My new timetable is so inelastic to my demands, no matter how much tax I impose on these, they won’t budge. The bad things about it include:
My extremely ignorant and boring economics teacher.
My incredibly annoying maths teacher.
Morning classes – twice a week.
Monday afternoon maths classes, when the rest of the year 12s get to go home.
I am so disadvantaged that I really should be given the right to apply for extra points. And then there is the added problem of travelling so far away. And then... and... And etc. Yup I should be able to get a 99 by scraping past 80.
Ohhh. The good news is – I am studying Extremely Loud and Incredibly Close as an Area of Study text! I was so, so happy to see it on the list I could’ve cried. Dear Oskar would be back to me and I would be back to dealing with fictitious characters’ depression and coming up with amazing ideas and theories and feeling quite smart for doing so. The bad news is – I threw out last year’s notes.
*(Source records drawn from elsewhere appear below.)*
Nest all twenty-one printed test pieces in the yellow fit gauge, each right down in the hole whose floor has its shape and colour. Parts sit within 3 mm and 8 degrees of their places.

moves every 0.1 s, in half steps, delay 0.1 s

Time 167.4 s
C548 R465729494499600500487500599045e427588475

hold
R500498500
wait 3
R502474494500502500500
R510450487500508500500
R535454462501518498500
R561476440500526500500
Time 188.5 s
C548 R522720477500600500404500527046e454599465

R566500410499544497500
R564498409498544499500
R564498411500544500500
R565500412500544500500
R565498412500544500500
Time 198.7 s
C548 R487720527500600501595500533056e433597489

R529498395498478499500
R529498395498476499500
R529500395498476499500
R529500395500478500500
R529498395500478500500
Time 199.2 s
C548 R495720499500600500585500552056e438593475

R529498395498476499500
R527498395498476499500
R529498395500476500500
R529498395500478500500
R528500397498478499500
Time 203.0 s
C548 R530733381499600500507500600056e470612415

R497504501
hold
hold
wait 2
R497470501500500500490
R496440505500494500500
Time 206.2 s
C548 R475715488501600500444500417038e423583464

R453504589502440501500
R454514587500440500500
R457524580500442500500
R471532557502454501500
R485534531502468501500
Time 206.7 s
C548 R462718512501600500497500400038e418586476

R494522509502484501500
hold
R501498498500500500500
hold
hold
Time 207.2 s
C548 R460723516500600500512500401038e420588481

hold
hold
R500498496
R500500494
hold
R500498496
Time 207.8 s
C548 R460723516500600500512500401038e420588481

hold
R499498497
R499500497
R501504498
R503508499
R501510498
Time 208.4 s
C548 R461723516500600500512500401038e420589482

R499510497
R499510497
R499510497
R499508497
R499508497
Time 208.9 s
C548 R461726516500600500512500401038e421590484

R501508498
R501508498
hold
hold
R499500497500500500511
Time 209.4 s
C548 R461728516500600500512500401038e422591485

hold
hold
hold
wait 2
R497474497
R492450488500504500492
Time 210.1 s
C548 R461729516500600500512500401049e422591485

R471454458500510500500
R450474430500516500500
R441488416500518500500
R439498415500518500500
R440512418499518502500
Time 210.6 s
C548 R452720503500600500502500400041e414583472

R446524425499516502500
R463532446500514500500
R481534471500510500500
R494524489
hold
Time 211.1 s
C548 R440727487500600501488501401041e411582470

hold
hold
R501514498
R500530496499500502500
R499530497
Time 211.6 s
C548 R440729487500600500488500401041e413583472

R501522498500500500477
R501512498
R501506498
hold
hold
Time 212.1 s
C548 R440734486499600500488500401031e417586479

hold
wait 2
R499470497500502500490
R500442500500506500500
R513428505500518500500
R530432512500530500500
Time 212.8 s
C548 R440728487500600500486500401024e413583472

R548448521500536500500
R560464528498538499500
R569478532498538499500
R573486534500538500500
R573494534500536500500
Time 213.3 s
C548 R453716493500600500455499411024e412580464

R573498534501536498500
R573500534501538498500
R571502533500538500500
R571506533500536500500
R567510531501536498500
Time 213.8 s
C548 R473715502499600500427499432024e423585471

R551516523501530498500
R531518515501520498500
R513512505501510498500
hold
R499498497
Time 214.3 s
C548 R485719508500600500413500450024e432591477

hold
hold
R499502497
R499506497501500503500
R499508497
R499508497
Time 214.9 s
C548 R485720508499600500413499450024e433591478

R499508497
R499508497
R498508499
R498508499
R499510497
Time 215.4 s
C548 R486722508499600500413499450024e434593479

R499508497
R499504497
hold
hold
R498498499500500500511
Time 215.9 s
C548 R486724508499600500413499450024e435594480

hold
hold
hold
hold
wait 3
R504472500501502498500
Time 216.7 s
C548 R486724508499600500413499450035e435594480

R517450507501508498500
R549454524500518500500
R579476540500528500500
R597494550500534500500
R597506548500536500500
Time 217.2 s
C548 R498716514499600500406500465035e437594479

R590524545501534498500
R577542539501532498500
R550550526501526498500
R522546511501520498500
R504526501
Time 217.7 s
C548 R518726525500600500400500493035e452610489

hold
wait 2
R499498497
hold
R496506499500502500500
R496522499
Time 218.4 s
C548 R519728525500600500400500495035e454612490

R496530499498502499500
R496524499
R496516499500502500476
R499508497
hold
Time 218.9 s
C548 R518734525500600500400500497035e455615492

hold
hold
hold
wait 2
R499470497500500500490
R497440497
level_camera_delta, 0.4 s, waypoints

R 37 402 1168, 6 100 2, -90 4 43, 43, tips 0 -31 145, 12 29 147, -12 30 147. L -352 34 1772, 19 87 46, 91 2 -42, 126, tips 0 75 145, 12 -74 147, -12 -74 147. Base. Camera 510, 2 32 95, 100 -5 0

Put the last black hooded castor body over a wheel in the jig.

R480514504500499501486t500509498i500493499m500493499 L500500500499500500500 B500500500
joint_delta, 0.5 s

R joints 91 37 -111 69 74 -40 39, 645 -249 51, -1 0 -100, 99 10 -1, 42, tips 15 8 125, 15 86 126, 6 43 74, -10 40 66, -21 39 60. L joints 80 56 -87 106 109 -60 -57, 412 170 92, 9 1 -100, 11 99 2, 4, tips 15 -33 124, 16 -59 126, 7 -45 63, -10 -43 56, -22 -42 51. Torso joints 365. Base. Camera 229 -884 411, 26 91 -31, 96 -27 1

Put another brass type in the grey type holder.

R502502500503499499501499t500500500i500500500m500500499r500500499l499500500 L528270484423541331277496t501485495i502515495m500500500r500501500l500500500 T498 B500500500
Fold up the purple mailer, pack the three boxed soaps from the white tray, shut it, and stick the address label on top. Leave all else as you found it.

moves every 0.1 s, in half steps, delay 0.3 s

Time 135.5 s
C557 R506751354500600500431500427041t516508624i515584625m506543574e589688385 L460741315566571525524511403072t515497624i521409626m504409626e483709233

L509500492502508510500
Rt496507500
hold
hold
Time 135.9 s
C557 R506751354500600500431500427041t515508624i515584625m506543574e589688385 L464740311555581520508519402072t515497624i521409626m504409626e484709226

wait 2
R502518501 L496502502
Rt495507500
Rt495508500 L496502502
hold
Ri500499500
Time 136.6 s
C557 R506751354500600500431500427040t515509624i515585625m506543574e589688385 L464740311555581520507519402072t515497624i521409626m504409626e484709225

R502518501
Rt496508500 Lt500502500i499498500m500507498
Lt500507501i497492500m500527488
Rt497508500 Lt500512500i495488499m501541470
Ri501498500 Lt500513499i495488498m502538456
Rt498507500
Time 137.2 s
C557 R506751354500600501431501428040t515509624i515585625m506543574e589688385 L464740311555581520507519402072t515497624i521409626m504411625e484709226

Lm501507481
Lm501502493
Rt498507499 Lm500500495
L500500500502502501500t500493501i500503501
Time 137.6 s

Maths isn’t that bad either – apart from Ms Trotter. She literally trots!
(I just looked up ‘trotter’ in Encarta Dictionary Tools.
food pig or sheep foot: the foot of an animal, especially that of a pig or sheep, when used as food
horseracing trotting person or animal: somebody who or something that trots, especially a horse that has been specially trained to trot in harness
I am trying to like her attention on me. I figured, the only way I have a chance of ever getting my way with her is if I sit at the front and nod and smile enthusiastically at everything she says for five minutes. It’s working. She feels loved and therefore does not mind if I don’t pay attention for the rest of the period. I can’t help it! She even makes extension 2 look boring!
Steven makes my week complete every Friday with extension 2 and I am guaranteeing it – this subject is probably the most interesting one I’m doing. In the past two years, I never thought I would associate ‘interesting’ with ‘maths’, but Steve simply and easily made this impossible concept possible to bear. I wish I could tell him how great a teacher he is. Even though I’ve only been his student for about a month, I can already feel the change within me. My competitive nature for solving problems is finally emerging again. The last time I felt this ‘fresh’ about maths would probably be year 6. I even dreamt about maths twice in the last three weeks!
(I’ve just read over that paragraph and I sound crazy. Enough about maths.)
In the midst of this chaotic year, I’ll be going to BD inshaallah – exactly 40 days later. I have a things-to-do-before-I-go-to-BD list somewhere, which includes many things like ‘lose 10 kilos’ and ‘get rid of accent’. I haven’t done any of them. I keep extending the last date for ‘lose 10 kilos’. Right now, I’m giving myself the excuse of HSC. Everyone gets fat during their final year, so I might as well stay this way. With that thought out of the way, I am increasingly getting excited everyday. BD changed me a lot last time I went, and I wonder if it’ll have a similar effect on me this time. I hope I change to be better, instead of coming back with a little bit of my innocence gone, again.
Here you go, dear Miss Emu, an update of my life. Now you have no excuse to not know that I will still be at school for one more year. :P
ps: I met an apu recently who hated maths in high school. Now, she is studying accounting and married to a mathematician. I love irony when its to do with other people’s lives.